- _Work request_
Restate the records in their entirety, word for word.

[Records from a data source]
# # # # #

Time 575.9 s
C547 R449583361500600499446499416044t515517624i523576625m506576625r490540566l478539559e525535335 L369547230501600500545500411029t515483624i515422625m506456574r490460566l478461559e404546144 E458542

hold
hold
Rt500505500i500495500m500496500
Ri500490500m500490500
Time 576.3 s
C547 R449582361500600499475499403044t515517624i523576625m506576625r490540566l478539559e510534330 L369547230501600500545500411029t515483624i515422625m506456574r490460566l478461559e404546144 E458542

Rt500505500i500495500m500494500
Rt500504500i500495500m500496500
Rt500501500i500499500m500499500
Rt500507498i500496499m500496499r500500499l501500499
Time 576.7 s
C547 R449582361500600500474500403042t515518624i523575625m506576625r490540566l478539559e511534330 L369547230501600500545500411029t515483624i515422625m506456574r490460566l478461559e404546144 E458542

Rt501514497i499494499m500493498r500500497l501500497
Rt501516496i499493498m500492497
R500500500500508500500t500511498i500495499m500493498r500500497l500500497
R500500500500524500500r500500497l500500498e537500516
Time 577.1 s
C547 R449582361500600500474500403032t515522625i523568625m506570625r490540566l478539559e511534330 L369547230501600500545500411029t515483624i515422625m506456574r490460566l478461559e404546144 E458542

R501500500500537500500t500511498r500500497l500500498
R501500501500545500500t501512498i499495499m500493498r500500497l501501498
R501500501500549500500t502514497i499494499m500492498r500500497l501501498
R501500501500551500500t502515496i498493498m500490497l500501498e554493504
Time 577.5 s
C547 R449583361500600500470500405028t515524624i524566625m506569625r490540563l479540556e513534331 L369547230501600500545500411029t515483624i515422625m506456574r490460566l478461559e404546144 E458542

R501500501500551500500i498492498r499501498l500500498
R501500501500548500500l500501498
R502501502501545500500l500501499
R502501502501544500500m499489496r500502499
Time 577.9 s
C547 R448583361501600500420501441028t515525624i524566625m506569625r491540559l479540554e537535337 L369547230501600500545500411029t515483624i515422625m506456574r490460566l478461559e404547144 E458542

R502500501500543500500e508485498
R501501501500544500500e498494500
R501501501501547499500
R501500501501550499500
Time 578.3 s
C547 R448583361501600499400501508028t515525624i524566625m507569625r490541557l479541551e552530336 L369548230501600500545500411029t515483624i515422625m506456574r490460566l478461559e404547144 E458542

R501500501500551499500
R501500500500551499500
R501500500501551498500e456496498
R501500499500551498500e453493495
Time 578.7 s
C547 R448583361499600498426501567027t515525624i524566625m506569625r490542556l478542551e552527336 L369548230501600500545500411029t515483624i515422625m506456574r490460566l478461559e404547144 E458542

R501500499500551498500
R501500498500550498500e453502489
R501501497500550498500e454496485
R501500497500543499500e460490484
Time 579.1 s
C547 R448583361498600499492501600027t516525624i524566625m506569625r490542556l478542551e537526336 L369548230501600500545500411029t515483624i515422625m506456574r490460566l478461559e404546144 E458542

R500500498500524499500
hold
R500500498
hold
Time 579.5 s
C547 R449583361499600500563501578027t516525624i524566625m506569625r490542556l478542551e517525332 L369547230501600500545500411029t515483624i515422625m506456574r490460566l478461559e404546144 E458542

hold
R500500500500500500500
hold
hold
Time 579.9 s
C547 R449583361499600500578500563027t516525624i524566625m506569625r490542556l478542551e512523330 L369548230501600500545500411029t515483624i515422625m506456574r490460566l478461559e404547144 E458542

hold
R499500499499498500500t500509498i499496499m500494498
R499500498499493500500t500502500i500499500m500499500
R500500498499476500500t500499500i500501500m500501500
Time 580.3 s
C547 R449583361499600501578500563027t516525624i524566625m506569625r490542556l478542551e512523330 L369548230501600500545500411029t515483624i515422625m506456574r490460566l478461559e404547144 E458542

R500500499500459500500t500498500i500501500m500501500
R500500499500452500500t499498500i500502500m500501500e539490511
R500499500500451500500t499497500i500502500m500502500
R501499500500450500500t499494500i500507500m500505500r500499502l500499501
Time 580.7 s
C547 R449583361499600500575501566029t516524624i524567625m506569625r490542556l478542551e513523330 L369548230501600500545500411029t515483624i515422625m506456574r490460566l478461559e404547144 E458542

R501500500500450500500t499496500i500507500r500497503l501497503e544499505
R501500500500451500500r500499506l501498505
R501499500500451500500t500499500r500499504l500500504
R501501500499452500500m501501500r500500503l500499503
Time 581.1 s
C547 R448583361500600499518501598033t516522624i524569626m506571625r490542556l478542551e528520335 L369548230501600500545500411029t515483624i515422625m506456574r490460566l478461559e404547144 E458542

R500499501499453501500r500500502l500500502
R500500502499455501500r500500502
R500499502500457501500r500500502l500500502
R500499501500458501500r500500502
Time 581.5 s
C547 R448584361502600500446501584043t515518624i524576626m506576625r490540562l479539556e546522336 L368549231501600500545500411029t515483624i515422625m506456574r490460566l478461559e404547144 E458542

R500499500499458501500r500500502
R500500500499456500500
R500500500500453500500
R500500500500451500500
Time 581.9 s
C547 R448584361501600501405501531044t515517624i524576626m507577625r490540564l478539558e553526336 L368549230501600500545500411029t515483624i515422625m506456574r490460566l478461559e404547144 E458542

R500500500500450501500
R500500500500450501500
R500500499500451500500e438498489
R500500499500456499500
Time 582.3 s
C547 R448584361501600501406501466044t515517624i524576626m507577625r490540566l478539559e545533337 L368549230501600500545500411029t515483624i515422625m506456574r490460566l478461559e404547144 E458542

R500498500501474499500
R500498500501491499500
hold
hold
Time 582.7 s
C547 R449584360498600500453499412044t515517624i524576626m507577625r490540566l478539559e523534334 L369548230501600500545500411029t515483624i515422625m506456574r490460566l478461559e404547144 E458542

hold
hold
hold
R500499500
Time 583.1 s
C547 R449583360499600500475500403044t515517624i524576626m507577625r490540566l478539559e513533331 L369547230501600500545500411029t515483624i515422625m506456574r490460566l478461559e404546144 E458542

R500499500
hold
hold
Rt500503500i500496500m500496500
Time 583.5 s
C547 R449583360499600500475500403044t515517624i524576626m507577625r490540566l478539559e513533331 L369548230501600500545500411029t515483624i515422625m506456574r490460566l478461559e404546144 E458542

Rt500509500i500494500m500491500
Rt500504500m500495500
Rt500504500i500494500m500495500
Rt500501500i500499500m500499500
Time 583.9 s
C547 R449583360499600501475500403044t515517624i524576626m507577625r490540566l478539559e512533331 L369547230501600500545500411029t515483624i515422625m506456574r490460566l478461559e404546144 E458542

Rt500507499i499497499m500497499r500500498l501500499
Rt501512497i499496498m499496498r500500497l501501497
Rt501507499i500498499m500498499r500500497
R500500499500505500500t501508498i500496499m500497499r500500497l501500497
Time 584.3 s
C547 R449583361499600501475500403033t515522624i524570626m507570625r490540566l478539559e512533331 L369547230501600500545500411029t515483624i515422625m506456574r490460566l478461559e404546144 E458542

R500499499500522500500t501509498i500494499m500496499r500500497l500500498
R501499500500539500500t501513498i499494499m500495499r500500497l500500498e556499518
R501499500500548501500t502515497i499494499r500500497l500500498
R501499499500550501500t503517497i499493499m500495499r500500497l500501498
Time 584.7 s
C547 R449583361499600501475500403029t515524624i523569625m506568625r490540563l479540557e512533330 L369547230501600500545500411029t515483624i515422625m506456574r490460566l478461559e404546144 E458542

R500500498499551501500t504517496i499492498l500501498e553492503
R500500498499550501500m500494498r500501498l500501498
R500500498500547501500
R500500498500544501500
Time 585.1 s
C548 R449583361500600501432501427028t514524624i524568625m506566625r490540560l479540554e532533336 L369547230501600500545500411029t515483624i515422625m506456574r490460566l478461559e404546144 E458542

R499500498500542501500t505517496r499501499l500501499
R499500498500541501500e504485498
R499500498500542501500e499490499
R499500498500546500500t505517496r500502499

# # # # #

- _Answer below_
Time 575.9 s
C547 R449583361500600499446499416044t515517624i523576625m506576625r490540566l478539559e525535335 L369547230501600500545500411029t515483624i515422625m506456574r490460566l478461559e404546144 E458542

hold
hold
Rt500505500i500495500m500496500
Ri500490500m500490500
Time 576.3 s
C547 R449582361500600499475499403044t515517624i523576625m506576625r490540566l478539559e510534330 L369547230501600500545500411029t515483624i515422625m506456574r490460566l478461559e404546144 E458542

Rt500505500i500495500m500494500
Rt500504500i500495500m500496500
Rt500501500i500499500m500499500
Rt500507498i500496499m500496499r500500499l501500499
Time 576.7 s
C547 R449582361500600500474500403042t515518624i523575625m506576625r490540566l478539559e511534330 L369547230501600500545500411029t515483624i515422625m506456574r490460566l478461559e404546144 E458542

Rt501514497i499494499m500493498r500500497l501500497
Rt501516496i499493498m500492497
R500500500500508500500t500511498i500495499m500493498r500500497l500500497
R500500500500524500500r500500497l500500498e537500516
Time 577.1 s
C547 R449582361500600500474500403032t515522625i523568625m506570625r490540566l478539559e511534330 L369547230501600500545500411029t515483624i515422625m506456574r490460566l478461559e404546144 E458542

R501500500500537500500t500511498r500500497l500500498
R501500501500545500500t501512498i499495499m500493498r500500497l501501498
R501500501500549500500t502514497i499494499m500492498r500500497l501501498
R501500501500551500500t502515496i498493498m500490497l500501498e554493504
Time 577.5 s
C547 R449583361500600500470500405028t515524624i524566625m506569625r490540563l479540556e513534331 L369547230501600500545500411029t515483624i515422625m506456574r490460566l478461559e404546144 E458542

R501500501500551500500i498492498r499501498l500500498
R501500501500548500500l500501498
R502501502501545500500l500501499
R502501502501544500500m499489496r500502499
Time 577.9 s
C547 R448583361501600500420501441028t515525624i524566625m506569625r491540559l479540554e537535337 L369547230501600500545500411029t515483624i515422625m506456574r490460566l478461559e404547144 E458542

R502500501500543500500e508485498
R501501501500544500500e498494500
R501501501501547499500
R501500501501550499500
Time 578.3 s
C547 R448583361501600499400501508028t515525624i524566625m507569625r490541557l479541551e552530336 L369548230501600500545500411029t515483624i515422625m506456574r490460566l478461559e404547144 E458542

R501500501500551499500
R501500500500551499500
R501500500501551498500e456496498
R501500499500551498500e453493495
Time 578.7 s
C547 R448583361499600498426501567027t515525624i524566625m506569625r490542556l478542551e552527336 L369548230501600500545500411029t515483624i515422625m506456574r490460566l478461559e404547144 E458542

R501500499500551498500
R501500498500550498500e453502489
R501501497500550498500e454496485
R501500497500543499500e460490484
Time 579.1 s
C547 R448583361498600499492501600027t516525624i524566625m506569625r490542556l478542551e537526336 L369548230501600500545500411029t515483624i515422625m506456574r490460566l478461559e404546144 E458542

R500500498500524499500
hold
R500500498
hold
Time 579.5 s
C547 R449583361499600500563501578027t516525624i524566625m506569625r490542556l478542551e517525332 L369547230501600500545500411029t515483624i515422625m506456574r490460566l478461559e404546144 E458542

hold
R500500500500500500500
hold
hold
Time 579.9 s
C547 R449583361499600500578500563027t516525624i524566625m506569625r490542556l478542551e512523330 L369548230501600500545500411029t515483624i515422625m506456574r490460566l478461559e404547144 E458542

hold
R499500499499498500500t500509498i499496499m500494498
R499500498499493500500t500502500i500499500m500499500
R500500498499476500500t500499500i500501500m500501500
Time 580.3 s
C547 R449583361499600501578500563027t516525624i524566625m506569625r490542556l478542551e512523330 L369548230501600500545500411029t515483624i515422625m506456574r490460566l478461559e404547144 E458542

R500500499500459500500t500498500i500501500m500501500
R500500499500452500500t499498500i500502500m500501500e539490511
R500499500500451500500t499497500i500502500m500502500
R501499500500450500500t499494500i500507500m500505500r500499502l500499501
Time 580.7 s
C547 R449583361499600500575501566029t516524624i524567625m506569625r490542556l478542551e513523330 L369548230501600500545500411029t515483624i515422625m506456574r490460566l478461559e404547144 E458542

R501500500500450500500t499496500i500507500r500497503l501497503e544499505
R501500500500451500500r500499506l501498505
R501499500500451500500t500499500r500499504l500500504
R501501500499452500500m501501500r500500503l500499503
Time 581.1 s
C547 R448583361500600499518501598033t516522624i524569626m506571625r490542556l478542551e528520335 L369548230501600500545500411029t515483624i515422625m506456574r490460566l478461559e404547144 E458542

R500499501499453501500r500500502l500500502
R500500502499455501500r500500502
R500499502500457501500r500500502l500500502
R500499501500458501500r500500502
Time 581.5 s
C547 R448584361502600500446501584043t515518624i524576626m506576625r490540562l479539556e546522336 L368549231501600500545500411029t515483624i515422625m506456574r490460566l478461559e404547144 E458542

R500499500499458501500r500500502
R500500500499456500500
R500500500500453500500
R500500500500451500500
Time 581.9 s
C547 R448584361501600501405501531044t515517624i524576626m507577625r490540564l478539558e553526336 L368549230501600500545500411029t515483624i515422625m506456574r490460566l478461559e404547144 E458542

R500500500500450501500
R500500500500450501500
R500500499500451500500e438498489
R500500499500456499500
Time 582.3 s
C547 R448584361501600501406501466044t515517624i524576626m507577625r490540566l478539559e545533337 L368549230501600500545500411029t515483624i515422625m506456574r490460566l478461559e404547144 E458542

R500498500501474499500
R500498500501491499500
hold
hold
Time 582.7 s
C547 R449584360498600500453499412044t515517624i524576626m507577625r490540566l478539559e523534334 L369548230501600500545500411029t515483624i515422625m506456574r490460566l478461559e404547144 E458542

hold
hold
hold
R500499500
Time 583.1 s
C547 R449583360499600500475500403044t515517624i524576626m507577625r490540566l478539559e513533331 L369547230501600500545500411029t515483624i515422625m506456574r490460566l478461559e404546144 E458542

R500499500
hold
hold
Rt500503500i500496500m500496500
Time 583.5 s
C547 R449583360499600500475500403044t515517624i524576626m507577625r490540566l478539559e513533331 L369548230501600500545500411029t515483624i515422625m506456574r490460566l478461559e404546144 E458542

Rt500509500i500494500m500491500
Rt500504500m500495500
Rt500504500i500494500m500495500
Rt500501500i500499500m500499500
Time 583.9 s
C547 R449583360499600501475500403044t515517624i524576626m507577625r490540566l478539559e512533331 L369547230501600500545500411029t515483624i515422625m506456574r490460566l478461559e404546144 E458542

Rt500507499i499497499m500497499r500500498l501500499
Rt501512497i499496498m499496498r500500497l501501497
Rt501507499i500498499m500498499r500500497
R500500499500505500500t501508498i500496499m500497499r500500497l501500497
Time 584.3 s
C547 R449583361499600501475500403033t515522624i524570626m507570625r490540566l478539559e512533331 L369547230501600500545500411029t515483624i515422625m506456574r490460566l478461559e404546144 E458542

R500499499500522500500t501509498i500494499m500496499r500500497l500500498
R501499500500539500500t501513498i499494499m500495499r500500497l500500498e556499518
R501499500500548501500t502515497i499494499r500500497l500500498
R501499499500550501500t503517497i499493499m500495499r500500497l500501498
Time 584.7 s
C547 R449583361499600501475500403029t515524624i523569625m506568625r490540563l479540557e512533330 L369547230501600500545500411029t515483624i515422625m506456574r490460566l478461559e404546144 E458542

R500500498499551501500t504517496i499492498l500501498e553492503
R500500498499550501500m500494498r500501498l500501498
R500500498500547501500
R500500498500544501500
Time 585.1 s
C548 R449583361500600501432501427028t514524624i524568625m506566625r490540560l479540554e532533336 L369547230501600500545500411029t515483624i515422625m506456574r490460566l478461559e404546144 E458542

R499500498500542501500t505517496r499501499l500501499
R499500498500541501500e504485498
R499500498500542501500e499490499
R499500498500546500500t505517496r500502499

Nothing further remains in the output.